Tecnología España , Salamanca, Viernes, 22 de mayo de 2015 a las 14:50
INESPO II

The usability of magazine applications for tablets is being analysed

The Faculty of Communication of the Universidad Pontificia de Salamanca is studying readers' perceptions of new digital devices

José Pichel Andrés/DICYT Magazines are no longer found only at the kiosk. In common with the remainder of the press, this sector has adapted to new technologies and has sought formulae to reach the reader on mobile devices such as digital tablets.
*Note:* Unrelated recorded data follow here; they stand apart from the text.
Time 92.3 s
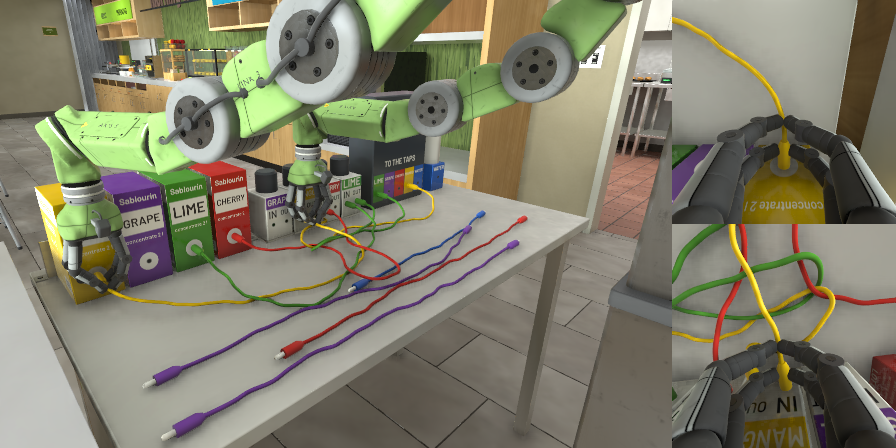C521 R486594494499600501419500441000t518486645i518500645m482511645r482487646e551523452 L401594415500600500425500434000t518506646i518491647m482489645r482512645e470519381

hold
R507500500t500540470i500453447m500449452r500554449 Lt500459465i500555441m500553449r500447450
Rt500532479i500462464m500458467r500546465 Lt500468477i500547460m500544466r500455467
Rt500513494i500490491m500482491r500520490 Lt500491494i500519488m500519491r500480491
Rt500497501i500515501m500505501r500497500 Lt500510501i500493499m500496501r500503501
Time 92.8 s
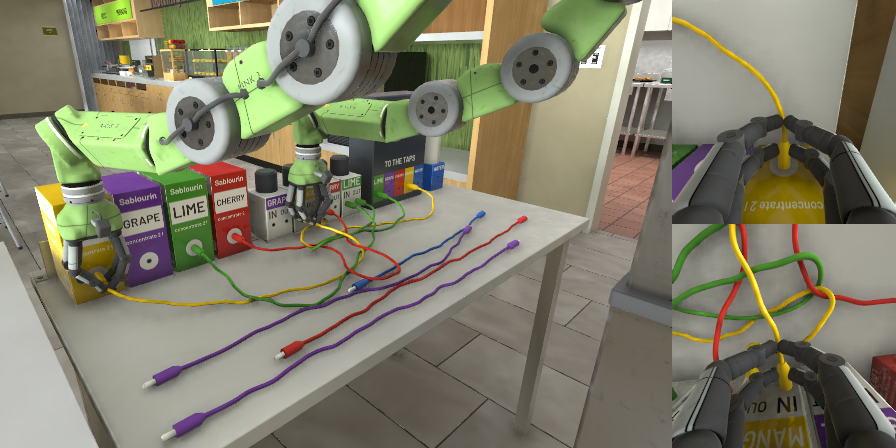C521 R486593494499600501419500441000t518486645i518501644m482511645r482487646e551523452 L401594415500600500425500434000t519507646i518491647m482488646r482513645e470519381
There is however no single solution for achieving this and each editor still continues to search for the most appropriate formula through research and innovation.

 

“Versions for tablets are not PDF readers or even enriched PDF readers with links, videos, and interactivity like some newspapers; they are applications specifically designed to access the magazine contents, which may be the same as those of the edition on paper or may be different”, DiCYT was told by Juan Ramón Martín, a design expert from the Faculty of Communication of the Universidad Pontificia de Salamanca (UPSA) and the director of the Master's Degree in Graphic Design and Interface for new devices.

 

In this adaptation one of the aspects causing most concern is usability, i.e. how easy it is to use the product, in this case an application that aims to show contents that the reader is used to seeing physically on paper. “When you buy a magazine or a newspaper you know the volume of what you are buying, but this cannot be appreciated in a digital product and this is a problem for readers”, the researchers have found in the various years that they have been studying this line of research in depth.

 

The Territorio e-book project, which was developed by the Faculty of Communication together with the Germán Sánchez Ruipérez Foundation, revealed the unease of elderly users when they are unsure of the volume of the book they are reading. Since then “the various e-book brands have developed certain strategies such as indicating the number of hours that remain to finish a book depending on each person's reading speed or percentage bars of what he/she has read”, comments Juan Ramón Martín, but “it is never the same as seeing a book's volume, its pages, and its print to decide if I will have time to read it during the holidays”.

 

In magazines for tablets the same problem arises: “you are paying for leisure time and need to have an idea of how much it will be”. From the point of view of contents the product is not very different from what it was traditionally. It is not a case of a dynamic website as the user downloads each number of the magazine and the latter is no longer modified. The reader should have the right to get an idea of what he/she is buying in the same way as when he/she goes to the kiosk and glances through a magazine.

 

Perception of contents

 

With this idea the researchers decided to study readers' perceptions of magazines on tablets. In order to carry out their experiments they chose Telva, a fashion magazine that publishes the same contents in the digital device as on paper and develops its own application. The participants were able to read the two versions for an hour before answering a series of questions that gave very significant results: “More than half of them thought that the tablet and the magazine on paper did not contain the same information”, the researcher emphasises.

 

The study was carried out with the collaboration of Pilar García Battaglia, a former student of journalism, and included a sample of 39 people, an apparently small number that however was much larger than usual samples in research on usability. For this reason, the results are sufficient to analyse this aspect, and indeed strengthen the hypothesis that it is problematical to adapt the magazine concept to a digital medium.

 

Challenges yet to be resolved

 

“From the point of view of the interface the matter has yet to be resolved”, Juan Ramón Martín points out. “In the future we want to find out what is the best strategy, and so we want to analyse the differences between the standards that are being applied and see whether any of them have advantages from a user viewpoint, as sometimes the design corresponds more to the needs of the editor and the writing is more orientated towards the product on paper”, he adds.

 

These problems are related to the lack of definition of a business model for the media, especially in its adaptation to the digital world. “Perhaps they would have fewer problems if they had inverted more in R+D+I”, the UPSA lecturer points out: “there is not really a research culture in this sector except in market matters”.